Gregg Phillips is a 62-year-old resident of Austin, Texas. Phillips has extensive experience using powerful data analytic tools to solve problems faced by state agencies. For example, in the mid-1990s Phillips ran the Mississippi Department of Human Services ultimately leaving the department to join a firm called Synesis Corporation that won various contracts from the state during and after his tenure. Then in 2003, he was hired to serve as Deputy Commissioner for the Texas Health and Human Services Commission to help draft legislation to help privatize the state’s billion-dollar human services system. After completing his work on the bill in 2004 Phillips left HHS and started AutoGov to build a software platform to aid caseworkers in state health and human services department in determining patient eligibility. The company’s software, called CaseVue, uses machine learning tools to fuse applicant data with public and private sourced data to determine the likelihood of eligibility in real-time to caseworkers all over the country. The company employed 24 people and generated about $5 million per year in revenue.

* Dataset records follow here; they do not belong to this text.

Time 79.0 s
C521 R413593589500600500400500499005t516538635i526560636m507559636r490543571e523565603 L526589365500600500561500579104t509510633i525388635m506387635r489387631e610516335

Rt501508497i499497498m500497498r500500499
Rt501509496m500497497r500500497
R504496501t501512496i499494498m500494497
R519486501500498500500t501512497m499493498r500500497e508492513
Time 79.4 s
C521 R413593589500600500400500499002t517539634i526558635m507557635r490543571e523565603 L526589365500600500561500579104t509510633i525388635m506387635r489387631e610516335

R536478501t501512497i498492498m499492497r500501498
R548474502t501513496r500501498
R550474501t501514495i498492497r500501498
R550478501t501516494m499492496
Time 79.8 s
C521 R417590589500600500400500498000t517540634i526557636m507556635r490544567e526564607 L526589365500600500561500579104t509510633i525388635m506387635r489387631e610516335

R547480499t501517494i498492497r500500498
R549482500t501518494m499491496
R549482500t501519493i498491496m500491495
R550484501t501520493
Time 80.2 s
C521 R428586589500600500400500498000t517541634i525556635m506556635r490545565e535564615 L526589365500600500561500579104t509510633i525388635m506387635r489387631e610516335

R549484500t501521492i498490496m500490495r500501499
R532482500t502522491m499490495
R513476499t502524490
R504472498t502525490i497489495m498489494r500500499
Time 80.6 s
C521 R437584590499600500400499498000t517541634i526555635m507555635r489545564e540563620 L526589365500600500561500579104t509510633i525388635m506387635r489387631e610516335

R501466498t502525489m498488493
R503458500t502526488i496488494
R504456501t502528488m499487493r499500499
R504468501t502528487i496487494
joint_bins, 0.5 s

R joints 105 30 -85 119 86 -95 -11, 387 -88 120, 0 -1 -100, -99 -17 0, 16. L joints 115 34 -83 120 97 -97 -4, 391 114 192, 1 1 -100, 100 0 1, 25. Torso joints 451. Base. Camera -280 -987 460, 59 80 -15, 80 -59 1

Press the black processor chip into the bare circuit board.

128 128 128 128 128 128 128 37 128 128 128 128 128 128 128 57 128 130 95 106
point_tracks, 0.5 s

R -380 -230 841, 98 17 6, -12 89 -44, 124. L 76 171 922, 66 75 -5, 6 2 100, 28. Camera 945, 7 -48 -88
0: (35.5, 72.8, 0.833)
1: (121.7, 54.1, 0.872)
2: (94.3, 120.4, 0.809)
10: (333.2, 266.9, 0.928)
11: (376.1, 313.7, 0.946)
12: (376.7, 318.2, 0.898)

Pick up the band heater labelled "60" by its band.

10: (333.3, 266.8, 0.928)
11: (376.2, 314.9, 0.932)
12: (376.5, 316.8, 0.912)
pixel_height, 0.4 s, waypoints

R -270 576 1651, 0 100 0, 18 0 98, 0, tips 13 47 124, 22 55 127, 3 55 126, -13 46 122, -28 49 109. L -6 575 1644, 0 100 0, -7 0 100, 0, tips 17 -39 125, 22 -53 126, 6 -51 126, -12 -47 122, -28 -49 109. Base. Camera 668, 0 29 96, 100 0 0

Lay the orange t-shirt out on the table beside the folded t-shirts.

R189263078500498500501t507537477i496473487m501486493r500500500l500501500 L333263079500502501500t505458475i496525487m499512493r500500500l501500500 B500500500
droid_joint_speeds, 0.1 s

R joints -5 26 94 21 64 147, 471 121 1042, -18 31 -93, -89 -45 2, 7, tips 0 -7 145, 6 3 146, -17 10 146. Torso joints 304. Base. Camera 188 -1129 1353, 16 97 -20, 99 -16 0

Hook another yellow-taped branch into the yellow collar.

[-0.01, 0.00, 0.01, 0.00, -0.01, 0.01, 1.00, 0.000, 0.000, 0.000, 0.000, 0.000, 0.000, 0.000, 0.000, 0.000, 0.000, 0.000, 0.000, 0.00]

After Phillips’ election fraud investigations became public and cited by then-President Trump various news outlets began running hit pieces designed to undermine his credibility. The Associated Press accused him of various conflicts of interest as his company, AutoGov, did business with his former employers in the Mississippi and Texas Department of Health & Human Services. Additionally, the Guardian reported that in 2014 Phillips and his ex-wife underpaid their taxes by $100,961. Phillips explained that there was a disagreement over which party owed the taxes and how much was actually owed - the amount was determined to be less than $50,000 and that a settlement with the IRS was reached without incident. The Guardian reported that almost 30 years ago Phillips lied on a job application when he claimed he majored in finance at the University of Alabama while Phillips actually received a bachelor of science degree in commerce and business administration. The Guardian also reported that his ex-wife’s new husband once made an unsubstantiated claim that Phillips may have failed to pay child support at some point after his divorce.